The battery-powered Discoverer 3 was composed of two sections: the satellite proper and the SRV. Together, they massed (843 kg) after orbit insertion. To facilitate the cover story that Discoverer was a biomedical series of satellites, the capsule was equipped with a life support system designed to support four mice. It was the first time a Discoverer flight was planned with live animal passengers. The mice were physically stronger and more emotionally stable than standard mice, and they were provided with a food supply consisting of a mixture of oatmeal, ground peanuts, orange juice, water, and gelatin. The satellite also carried equipment for measuring radiation in orbit.

==Mission==

Discoverer 3 was originally scheduled for launch in late May 1959. This attempt was aborted when biomedical telemetry ceased from the SRV and, upon opening the capsule, it was discovered that the payload, four black mice, had poisoned themselves by gnawing at the Krylon coating of their cages. A second launch a few days later was aborted when telemetry indicated a 100% humidity level inside the SRV; payload mice had urinated on the humidity sensor.

The spacecraft was finally launched at 3 June 1959 20:09:20 from Vandenberg LC 75-3-4. Discoverer III sent telemetry data for 13 minutes, reaching a range of 1200 miles downrange and a speed of nearly 18000 mph, before abruptly going silent. After 24 hours of failure to obtain radar or telemetry signals, it was concluded that the spacecraft had been lost. Factors which contributed to the failure were determined to be faulty radar data which triggered an incorrect firing time and velocity target, and an early cutoff of the rocket's firing. During separation of the Agena stage from the Thor first stage, the booster pitched downward, and the Agena and payload crashed into the Pacific Ocean.

The loss of the mice at sea, compounded by a Jupiter suborbital shot failure on May 29 resulting in the death of the payload monkey, Able, generated complaints from a British humane society and several American newspapers.

==Legacy==

The failure of Discoverer 3 caused a week-long delay in the upcoming Discoverer 4 mission while changes were made to ensure its success.

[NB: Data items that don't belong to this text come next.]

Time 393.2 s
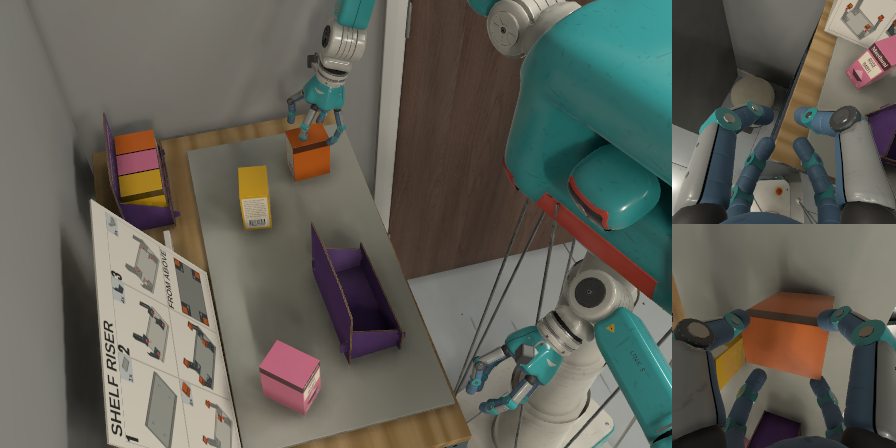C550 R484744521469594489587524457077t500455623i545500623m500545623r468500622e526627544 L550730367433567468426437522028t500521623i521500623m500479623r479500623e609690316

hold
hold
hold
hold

The radar problem was addressed by changes in tracking procedures; the premature propulsion cut-off issue was deemed minor—had it occurred without the faulty radar data, Discoverer 3 would have made orbit.

CORONA began operational flights on 25 Jun 1959 with the launch of Discoverer 4 and achieved its first fully successful flight with the mission of Discoverer 14, launched on August 18, 1960. The program ultimately comprised 145 flights in eight satellite series, the last mission launching on 25 May 1972. CORONA was declassified in 1995, and a formal acknowledgement of the existence of US reconnaissance programs, past and present, was issued in September 1996.